[Vm-dev] BitBLt performance work

David Ungar ungar at me.com
Fri Mar 15 19:09:45 UTC 2013


Cool! Can't wait to read about the results. 

- David
Sent from my iPhone, tap tap

On Mar 15, 2013, at 12:01 PM, tim Rowledge <tim at rowledge.org> wrote:

> 
> I'm working on making bitBlt faster, specifically for the Raspberry Pi but with likely benefits for all machines. It only takes a quick look at the generated code to see there is a lot of room for improvement. Some comparison testing for broadly similar cases shows that our bitBlt is only about 10% of the performance of the X related pixman code. We really ought to be able to do better than that.
> 
> Part of the problem is simply the complexity buried within inner loops and that can often be dealt with easily enough. Part of it is Pi specific - the ARM11 buried in the SoC has a worst-case word load time of 150 cycles; so cache preloading and hinting is pretty important for any streaming type work.
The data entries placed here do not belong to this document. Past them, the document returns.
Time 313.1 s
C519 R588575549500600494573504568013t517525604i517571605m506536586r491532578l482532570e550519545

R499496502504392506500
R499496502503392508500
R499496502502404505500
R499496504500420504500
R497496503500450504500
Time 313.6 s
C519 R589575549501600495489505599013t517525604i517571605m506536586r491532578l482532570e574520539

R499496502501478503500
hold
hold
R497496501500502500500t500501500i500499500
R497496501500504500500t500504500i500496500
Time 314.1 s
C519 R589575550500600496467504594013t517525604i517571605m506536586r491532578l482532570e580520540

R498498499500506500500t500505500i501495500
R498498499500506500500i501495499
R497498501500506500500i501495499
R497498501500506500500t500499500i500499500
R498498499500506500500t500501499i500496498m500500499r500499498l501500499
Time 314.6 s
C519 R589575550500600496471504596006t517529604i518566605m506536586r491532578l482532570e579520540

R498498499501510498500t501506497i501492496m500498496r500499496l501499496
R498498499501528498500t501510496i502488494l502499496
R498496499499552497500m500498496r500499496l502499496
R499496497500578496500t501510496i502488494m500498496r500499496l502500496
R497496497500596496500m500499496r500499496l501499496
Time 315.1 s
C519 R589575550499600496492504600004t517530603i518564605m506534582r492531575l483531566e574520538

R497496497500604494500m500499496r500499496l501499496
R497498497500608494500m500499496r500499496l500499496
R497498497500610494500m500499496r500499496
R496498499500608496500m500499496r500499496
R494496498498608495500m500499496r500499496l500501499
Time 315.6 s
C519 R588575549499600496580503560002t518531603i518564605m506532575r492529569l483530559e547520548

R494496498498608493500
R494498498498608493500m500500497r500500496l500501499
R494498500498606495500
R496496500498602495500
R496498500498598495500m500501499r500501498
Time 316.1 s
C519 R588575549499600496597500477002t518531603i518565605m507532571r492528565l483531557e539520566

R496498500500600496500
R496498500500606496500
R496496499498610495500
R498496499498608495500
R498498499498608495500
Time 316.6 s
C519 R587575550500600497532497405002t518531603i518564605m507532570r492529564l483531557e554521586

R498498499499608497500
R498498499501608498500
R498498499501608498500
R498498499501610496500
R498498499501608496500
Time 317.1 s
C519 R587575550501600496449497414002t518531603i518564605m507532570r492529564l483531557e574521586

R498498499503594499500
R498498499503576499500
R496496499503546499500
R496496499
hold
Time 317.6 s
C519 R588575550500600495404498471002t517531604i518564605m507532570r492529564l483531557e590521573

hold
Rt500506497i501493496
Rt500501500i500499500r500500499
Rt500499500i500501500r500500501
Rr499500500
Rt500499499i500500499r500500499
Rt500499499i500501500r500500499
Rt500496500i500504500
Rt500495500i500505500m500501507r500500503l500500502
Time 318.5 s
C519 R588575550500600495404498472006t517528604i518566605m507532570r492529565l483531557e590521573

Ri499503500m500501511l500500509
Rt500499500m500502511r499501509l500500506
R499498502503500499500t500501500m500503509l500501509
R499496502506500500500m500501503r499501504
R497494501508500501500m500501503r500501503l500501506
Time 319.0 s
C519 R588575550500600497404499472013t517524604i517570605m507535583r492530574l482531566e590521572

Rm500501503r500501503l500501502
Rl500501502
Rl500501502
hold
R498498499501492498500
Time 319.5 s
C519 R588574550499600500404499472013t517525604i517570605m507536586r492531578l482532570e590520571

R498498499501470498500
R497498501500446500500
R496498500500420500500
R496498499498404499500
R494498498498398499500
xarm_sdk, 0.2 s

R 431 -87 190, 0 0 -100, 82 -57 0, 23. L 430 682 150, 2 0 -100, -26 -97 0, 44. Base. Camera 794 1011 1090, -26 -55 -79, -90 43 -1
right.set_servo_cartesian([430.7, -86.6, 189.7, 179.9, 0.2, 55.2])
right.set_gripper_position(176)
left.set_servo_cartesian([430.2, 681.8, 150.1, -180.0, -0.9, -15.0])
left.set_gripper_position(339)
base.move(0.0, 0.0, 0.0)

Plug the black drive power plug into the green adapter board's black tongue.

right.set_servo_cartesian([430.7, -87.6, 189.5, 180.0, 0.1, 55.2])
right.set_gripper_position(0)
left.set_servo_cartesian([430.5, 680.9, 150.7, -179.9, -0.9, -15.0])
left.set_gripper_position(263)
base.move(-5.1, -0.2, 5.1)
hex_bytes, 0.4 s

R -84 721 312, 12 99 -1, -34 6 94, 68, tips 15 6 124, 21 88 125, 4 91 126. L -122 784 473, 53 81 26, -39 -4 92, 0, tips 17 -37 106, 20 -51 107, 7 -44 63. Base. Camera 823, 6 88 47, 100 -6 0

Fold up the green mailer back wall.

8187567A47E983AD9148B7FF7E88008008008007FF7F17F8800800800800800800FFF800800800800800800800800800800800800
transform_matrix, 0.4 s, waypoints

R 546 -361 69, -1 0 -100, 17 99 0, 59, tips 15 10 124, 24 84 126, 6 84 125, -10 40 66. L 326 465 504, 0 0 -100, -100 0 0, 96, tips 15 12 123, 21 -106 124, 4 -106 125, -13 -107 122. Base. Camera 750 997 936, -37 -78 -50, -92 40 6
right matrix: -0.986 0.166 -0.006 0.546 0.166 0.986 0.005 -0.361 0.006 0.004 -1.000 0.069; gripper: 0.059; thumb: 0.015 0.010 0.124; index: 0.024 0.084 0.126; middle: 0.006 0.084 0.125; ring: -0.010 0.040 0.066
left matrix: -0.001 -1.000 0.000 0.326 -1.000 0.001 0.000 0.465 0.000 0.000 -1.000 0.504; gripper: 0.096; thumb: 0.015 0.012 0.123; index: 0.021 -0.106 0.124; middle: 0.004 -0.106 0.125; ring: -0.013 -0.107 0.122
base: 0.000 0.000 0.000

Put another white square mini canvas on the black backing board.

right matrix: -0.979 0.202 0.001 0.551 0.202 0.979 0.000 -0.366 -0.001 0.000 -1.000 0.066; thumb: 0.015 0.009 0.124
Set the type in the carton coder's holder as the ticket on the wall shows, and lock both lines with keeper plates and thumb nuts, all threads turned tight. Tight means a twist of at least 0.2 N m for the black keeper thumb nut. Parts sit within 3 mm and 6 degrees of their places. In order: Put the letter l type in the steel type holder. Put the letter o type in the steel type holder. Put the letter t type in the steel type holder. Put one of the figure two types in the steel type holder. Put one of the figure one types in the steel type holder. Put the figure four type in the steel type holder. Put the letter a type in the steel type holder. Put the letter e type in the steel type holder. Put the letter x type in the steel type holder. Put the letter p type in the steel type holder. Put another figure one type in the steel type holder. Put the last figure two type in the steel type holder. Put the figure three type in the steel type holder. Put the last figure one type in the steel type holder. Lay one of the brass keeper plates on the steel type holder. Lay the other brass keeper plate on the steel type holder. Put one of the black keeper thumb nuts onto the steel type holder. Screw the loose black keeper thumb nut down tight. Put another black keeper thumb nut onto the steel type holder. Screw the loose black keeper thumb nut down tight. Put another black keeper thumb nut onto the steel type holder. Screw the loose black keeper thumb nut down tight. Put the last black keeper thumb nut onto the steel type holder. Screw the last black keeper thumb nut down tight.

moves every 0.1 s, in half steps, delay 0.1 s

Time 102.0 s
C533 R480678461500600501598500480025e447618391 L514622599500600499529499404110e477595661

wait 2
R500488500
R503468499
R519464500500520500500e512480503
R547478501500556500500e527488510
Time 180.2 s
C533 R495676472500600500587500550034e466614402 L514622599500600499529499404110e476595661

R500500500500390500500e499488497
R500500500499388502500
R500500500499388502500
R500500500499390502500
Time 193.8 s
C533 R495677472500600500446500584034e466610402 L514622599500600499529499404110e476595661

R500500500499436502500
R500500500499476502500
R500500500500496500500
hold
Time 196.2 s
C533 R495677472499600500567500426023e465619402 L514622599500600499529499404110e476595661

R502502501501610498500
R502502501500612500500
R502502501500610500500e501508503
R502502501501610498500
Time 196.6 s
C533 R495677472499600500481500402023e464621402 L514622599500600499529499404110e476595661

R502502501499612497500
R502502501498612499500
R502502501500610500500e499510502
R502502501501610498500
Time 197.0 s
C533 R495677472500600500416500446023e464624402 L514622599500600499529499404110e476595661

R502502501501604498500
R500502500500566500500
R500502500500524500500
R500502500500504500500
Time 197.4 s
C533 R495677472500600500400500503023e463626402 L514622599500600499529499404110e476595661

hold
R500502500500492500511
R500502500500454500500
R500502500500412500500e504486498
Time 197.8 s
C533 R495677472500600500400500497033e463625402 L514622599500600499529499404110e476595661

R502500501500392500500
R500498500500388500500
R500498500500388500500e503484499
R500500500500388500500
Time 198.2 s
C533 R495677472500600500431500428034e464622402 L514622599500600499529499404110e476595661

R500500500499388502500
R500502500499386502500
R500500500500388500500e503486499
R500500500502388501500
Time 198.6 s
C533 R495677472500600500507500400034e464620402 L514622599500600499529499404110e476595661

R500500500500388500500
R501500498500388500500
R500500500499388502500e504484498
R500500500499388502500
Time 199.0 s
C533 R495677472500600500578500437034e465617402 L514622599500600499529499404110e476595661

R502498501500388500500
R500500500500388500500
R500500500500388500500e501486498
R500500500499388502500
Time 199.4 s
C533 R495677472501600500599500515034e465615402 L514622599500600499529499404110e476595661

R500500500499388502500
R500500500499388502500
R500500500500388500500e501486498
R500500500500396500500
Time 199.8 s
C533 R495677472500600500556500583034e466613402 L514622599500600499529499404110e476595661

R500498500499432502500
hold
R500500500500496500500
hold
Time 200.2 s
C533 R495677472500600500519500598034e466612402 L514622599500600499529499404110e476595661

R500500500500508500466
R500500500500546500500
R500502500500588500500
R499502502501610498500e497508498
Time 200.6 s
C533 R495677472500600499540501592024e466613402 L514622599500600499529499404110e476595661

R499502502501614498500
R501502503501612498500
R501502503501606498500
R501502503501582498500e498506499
It also has very small caches by comparison to the Watt-sucking intel cpus in our desktops.
> 
> Where things get a bit trickier is working out what the blazes is going on with some of the weirder code; there's a *lot* of possible combinations of all the input variables and it looks like only a few are 'realistic'. For example the cmMaskTable/ShiftTable stuff has potential for a rather large number of combinations but only a few appear to be used. If anyone knows what the specs really are I'd be happy to hear about it. We have 40 combination rules, halftone forms, clipping rectangles, swapped-endian bitmaps, external bitmaps, and colormaps and probably pink unicorns.
> 
> As mentioned in my mail about the pixelpeeker plugin, some cases are probably best pulled out of bitblt entirely. I suspect that getting the load-up related code cleaner will help quite a bit since there is a lot of work to do before even a tiny blt. Rapid detection of special cases can obviously help - but having some clear evidence of what *Actual* cases are common and worth attacking would be nice.
> 
> Info about any facets of the weirder blt code, data about actual common cases, experiences in trying to improve performance, anything you think might help, all welcomed.
> 
> 
> 
> tim
> --
> tim Rowledge; tim at rowledge.org; http://www.rowledge.org/tim
> Machine-independent:  Does not run on any existing machine.